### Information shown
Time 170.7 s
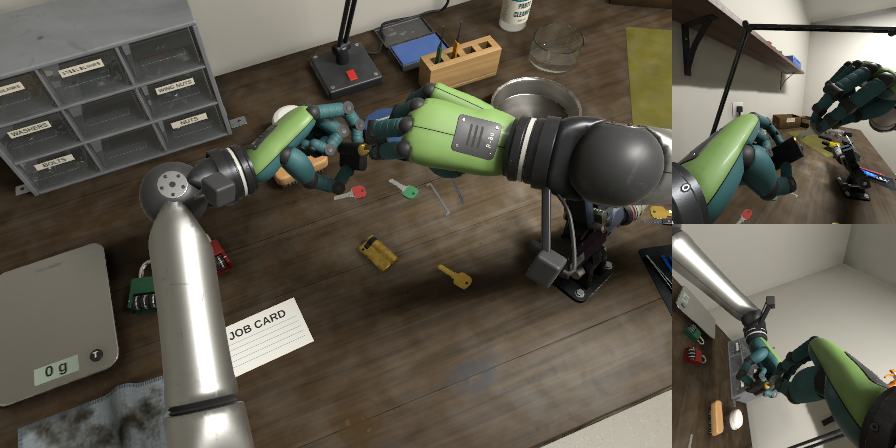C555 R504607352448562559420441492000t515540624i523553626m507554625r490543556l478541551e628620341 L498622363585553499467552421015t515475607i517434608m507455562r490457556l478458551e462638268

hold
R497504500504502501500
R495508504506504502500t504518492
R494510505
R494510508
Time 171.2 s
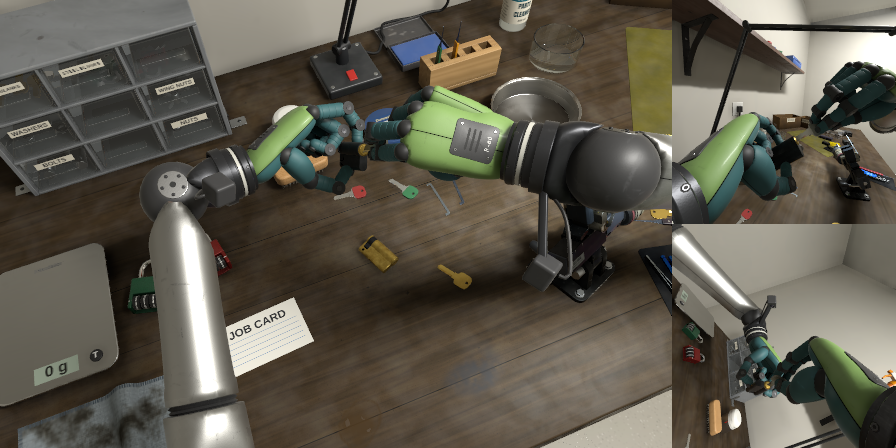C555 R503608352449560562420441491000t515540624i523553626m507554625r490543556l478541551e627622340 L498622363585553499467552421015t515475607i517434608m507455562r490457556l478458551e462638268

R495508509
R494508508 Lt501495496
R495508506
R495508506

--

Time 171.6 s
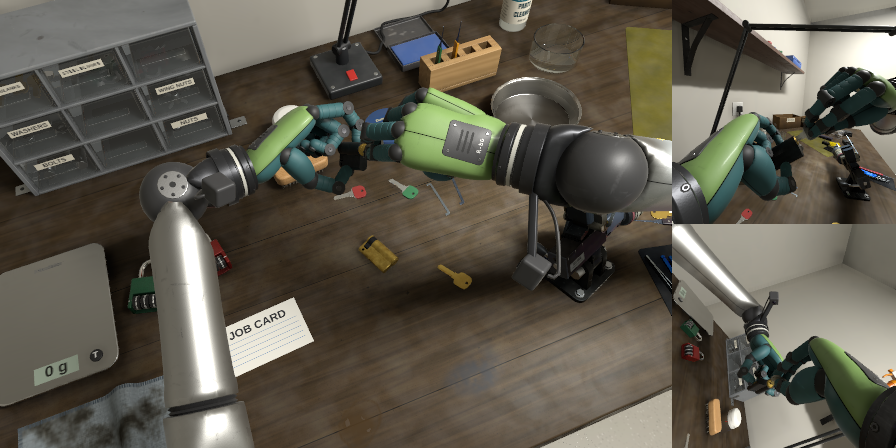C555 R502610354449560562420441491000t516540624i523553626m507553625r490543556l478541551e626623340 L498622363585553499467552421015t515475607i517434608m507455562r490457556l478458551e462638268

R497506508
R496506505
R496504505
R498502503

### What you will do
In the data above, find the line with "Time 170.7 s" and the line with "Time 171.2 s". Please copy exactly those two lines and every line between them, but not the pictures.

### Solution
Time 170.7 s
C555 R504607352448562559420441492000t515540624i523553626m507554625r490543556l478541551e628620341 L498622363585553499467552421015t515475607i517434608m507455562r490457556l478458551e462638268

hold
R497504500504502501500
R495508504506504502500t504518492
R494510505
R494510508
Time 171.2 s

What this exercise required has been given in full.